Ultrastructural changes in dysferlinopathy support defective membrane repair mechanism

• Published in: Journal of clinical pathology Vol. 58; no. 2; pp. 190 - 195
• Main Authors: Cenacchi, G, Fanin, M, De Giorgi, L B, Angelini, C
• Format: Journal Article
• Language: English
• Published: London BMJ Publishing Group Ltd and Association of Clinical Pathologists 01.02.2005; BMJ; BMJ Publishing Group LTD; Copyright 2005 Journal of Clinical Pathology
• Subjects: Adolescent; Adult; Basement Membrane - pathology; Biological and medical sciences; Biopsy; Cloning; Dysferlin; Female; Gangrene; Gene expression; Humans; Immunoglobulins; Immunohistochemistry - methods; Inflammation; Investigative techniques, diagnostic techniques (general aspects); Labeling; LGMD; limb girdle muscular dystrophy; Lymphocytes; major histocompatibility class; Male; Medical sciences; Membrane Proteins - deficiency; Membrane Proteins - genetics; MHC; Microscopy; Microscopy, Electron - methods; Miyoshi myopathy; Morphology; Muscle Fibers, Skeletal - pathology; Muscle Fibers, Skeletal - physiology; Muscle Proteins - deficiency; Muscle Proteins - genetics; Muscle, Skeletal - pathology; Muscle, Skeletal - physiopathology; Muscular Dystrophies - genetics; Muscular Dystrophies - pathology; Muscular Dystrophies - physiopathology; Musculoskeletal system; Mutation; Myositis - genetics; Myositis - pathology; Myositis - physiopathology; Original; Pathology; Pathology. Cytology. Biochemistry. Spectrometry. Miscellaneous investigative techniques; Patients; Sarcolemma - pathology; Sarcoplasmic Reticulum - pathology; California; Membrane; Anatomic pathology; Support; Repair; Ultrastructure; Mechanism
• ISSN: 0021-9746; 1472-4146
• DOI: 10.1136/jcp.2004.018978

Background: The dysferlin gene has recently been shown to be involved in limb girdle muscular dystrophy type 2B and its allelic disease, Miyoshi myopathy, both of which are characterised by an active muscle degeneration and regeneration process. Dysferlin is known to play an essential role in skeletal muscle fibre repair, but the process underlying the pathogenetic mechanism of dysferlinopathy is not completely understood. Aims: To define both specific alterations of muscle fibres and a possible sequential mechanism of myopathy development. Methods: A histological, immunohistochemical, and ultrastructural analysis of 10 muscle biopsies from patients with molecularly diagnosed dysferlinopathy. Results: An inflammatory response was seen in most of the muscle biopsies. The immunohistochemical pattern demonstrated active regeneration and inflammation. Non-necrotic fibres showed alterations at different submicroscopic levels, namely: the sarcolemma and basal lamina, subsarcolemmal region, and sarcoplasmic compartment.

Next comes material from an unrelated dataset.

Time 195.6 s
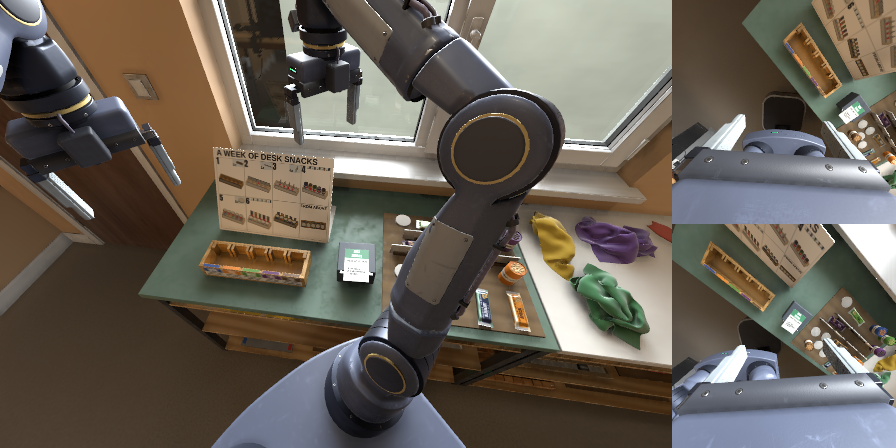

In the subsarcolemmal region there were prominent aggregations of small vesicles, probably derived from the Golgi apparatus, which consisted of empty, swollen cisternae. In the sarcolemma there were many gaps and microvilli-like projections, whereas the basal lamina was multilayered. Conclusions: The histopathological, immunohistochemical, and ultrastructural data show that dysferlinopathy is characterised by a very active inflammatory/degenerative process, possibly associated with an inefficient repair and regenerative system. The presence of many crowded vesicles just beneath the sarcolemma provides submicroscopical proof of a defective resealing mechanism, which fails to repair the sarcolemma.